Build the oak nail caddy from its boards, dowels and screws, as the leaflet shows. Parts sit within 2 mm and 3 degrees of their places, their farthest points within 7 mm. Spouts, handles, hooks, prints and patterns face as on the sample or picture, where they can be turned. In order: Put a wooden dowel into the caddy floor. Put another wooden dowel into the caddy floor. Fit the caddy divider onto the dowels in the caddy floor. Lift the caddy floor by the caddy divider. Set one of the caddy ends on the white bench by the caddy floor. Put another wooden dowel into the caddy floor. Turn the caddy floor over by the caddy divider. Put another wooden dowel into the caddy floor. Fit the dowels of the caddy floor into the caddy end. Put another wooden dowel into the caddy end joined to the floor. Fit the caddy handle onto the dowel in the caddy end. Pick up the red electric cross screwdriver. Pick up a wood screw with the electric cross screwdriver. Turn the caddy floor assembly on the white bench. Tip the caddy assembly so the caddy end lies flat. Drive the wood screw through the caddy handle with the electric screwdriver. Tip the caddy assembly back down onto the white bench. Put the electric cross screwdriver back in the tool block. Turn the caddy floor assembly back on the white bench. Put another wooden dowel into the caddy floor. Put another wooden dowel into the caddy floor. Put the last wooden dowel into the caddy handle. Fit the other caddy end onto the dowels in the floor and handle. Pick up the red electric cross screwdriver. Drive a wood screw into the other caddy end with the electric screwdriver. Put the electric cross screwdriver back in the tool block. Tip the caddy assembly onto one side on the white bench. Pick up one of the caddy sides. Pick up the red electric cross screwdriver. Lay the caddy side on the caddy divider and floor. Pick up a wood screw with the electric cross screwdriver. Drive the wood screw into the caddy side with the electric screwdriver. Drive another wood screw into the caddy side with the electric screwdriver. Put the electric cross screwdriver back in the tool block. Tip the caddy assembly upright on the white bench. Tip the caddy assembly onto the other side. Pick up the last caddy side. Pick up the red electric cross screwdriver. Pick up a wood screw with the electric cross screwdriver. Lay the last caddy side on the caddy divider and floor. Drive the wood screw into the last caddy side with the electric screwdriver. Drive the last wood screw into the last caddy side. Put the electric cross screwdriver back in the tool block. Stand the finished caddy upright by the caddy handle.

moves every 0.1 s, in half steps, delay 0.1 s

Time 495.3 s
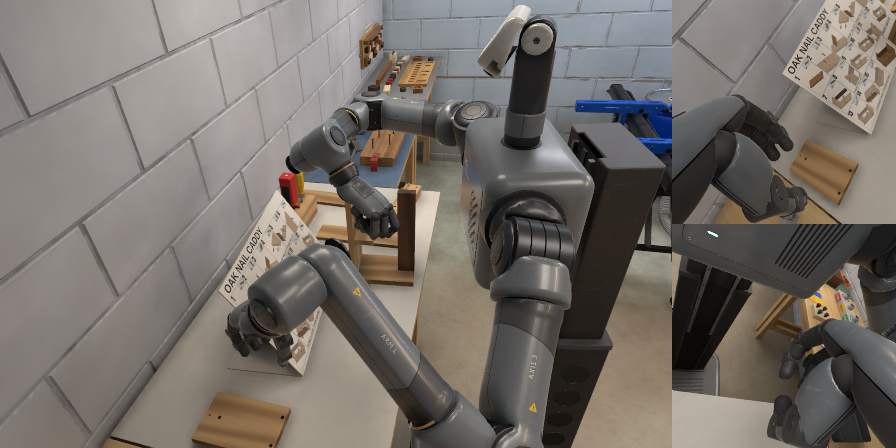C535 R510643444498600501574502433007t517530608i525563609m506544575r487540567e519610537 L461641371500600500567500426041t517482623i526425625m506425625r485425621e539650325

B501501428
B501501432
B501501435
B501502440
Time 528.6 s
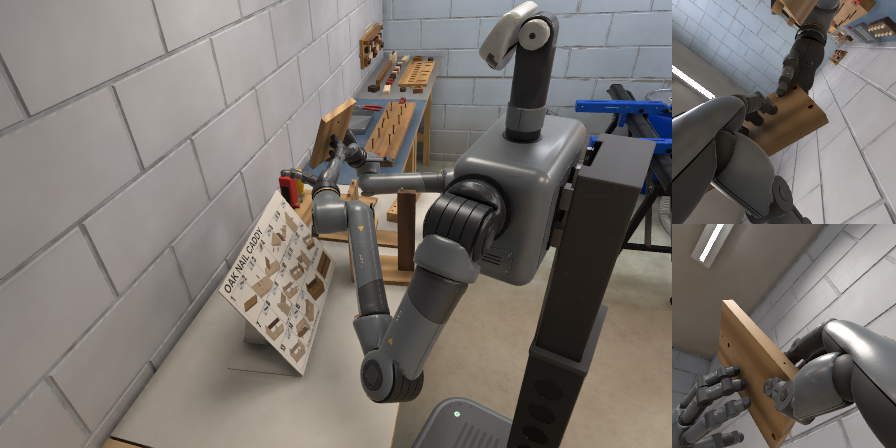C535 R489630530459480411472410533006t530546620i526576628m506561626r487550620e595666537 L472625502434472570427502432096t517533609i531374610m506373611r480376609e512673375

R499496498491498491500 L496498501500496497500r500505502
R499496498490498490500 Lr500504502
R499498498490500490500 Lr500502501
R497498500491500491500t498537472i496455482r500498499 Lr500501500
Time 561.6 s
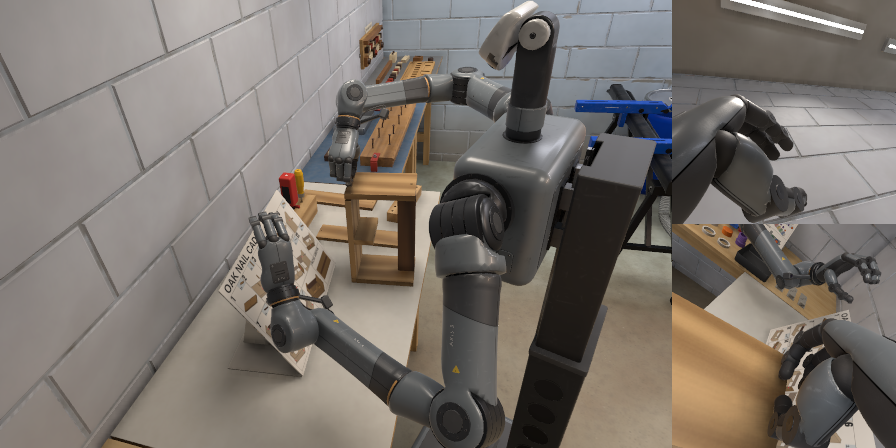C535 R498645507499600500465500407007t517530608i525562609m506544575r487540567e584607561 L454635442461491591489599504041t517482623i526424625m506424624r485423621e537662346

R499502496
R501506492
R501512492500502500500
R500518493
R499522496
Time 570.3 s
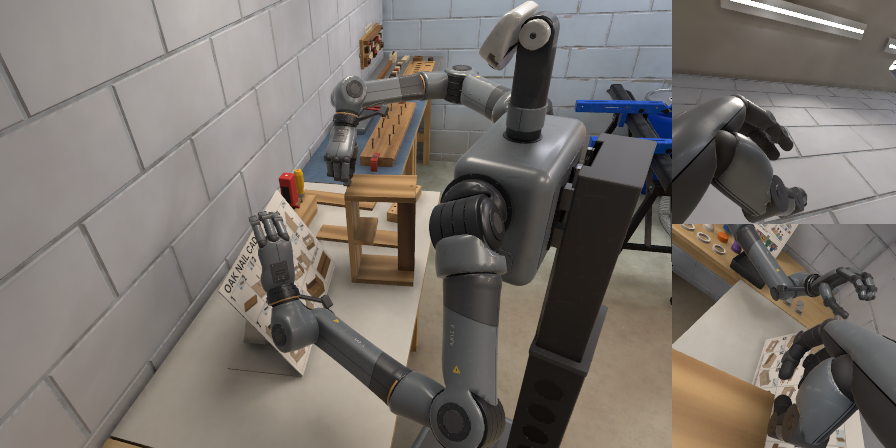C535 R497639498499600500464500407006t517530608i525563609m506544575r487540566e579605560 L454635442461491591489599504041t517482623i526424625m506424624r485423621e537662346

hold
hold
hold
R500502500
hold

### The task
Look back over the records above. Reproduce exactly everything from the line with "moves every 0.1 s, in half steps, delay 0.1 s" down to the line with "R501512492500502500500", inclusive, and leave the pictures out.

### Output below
moves every 0.1 s, in half steps, delay 0.1 s

Time 495.3 s
C535 R510643444498600501574502433007t517530608i525563609m506544575r487540567e519610537 L461641371500600500567500426041t517482623i526425625m506425625r485425621e539650325

B501501428
B501501432
B501501435
B501502440
Time 528.6 s
C535 R489630530459480411472410533006t530546620i526576628m506561626r487550620e595666537 L472625502434472570427502432096t517533609i531374610m506373611r480376609e512673375

R499496498491498491500 L496498501500496497500r500505502
R499496498490498490500 Lr500504502
R499498498490500490500 Lr500502501
R497498500491500491500t498537472i496455482r500498499 Lr500501500
Time 561.6 s
C535 R498645507499600500465500407007t517530608i525562609m506544575r487540567e584607561 L454635442461491591489599504041t517482623i526424625m506424624r485423621e537662346

R499502496
R501506492
R501512492500502500500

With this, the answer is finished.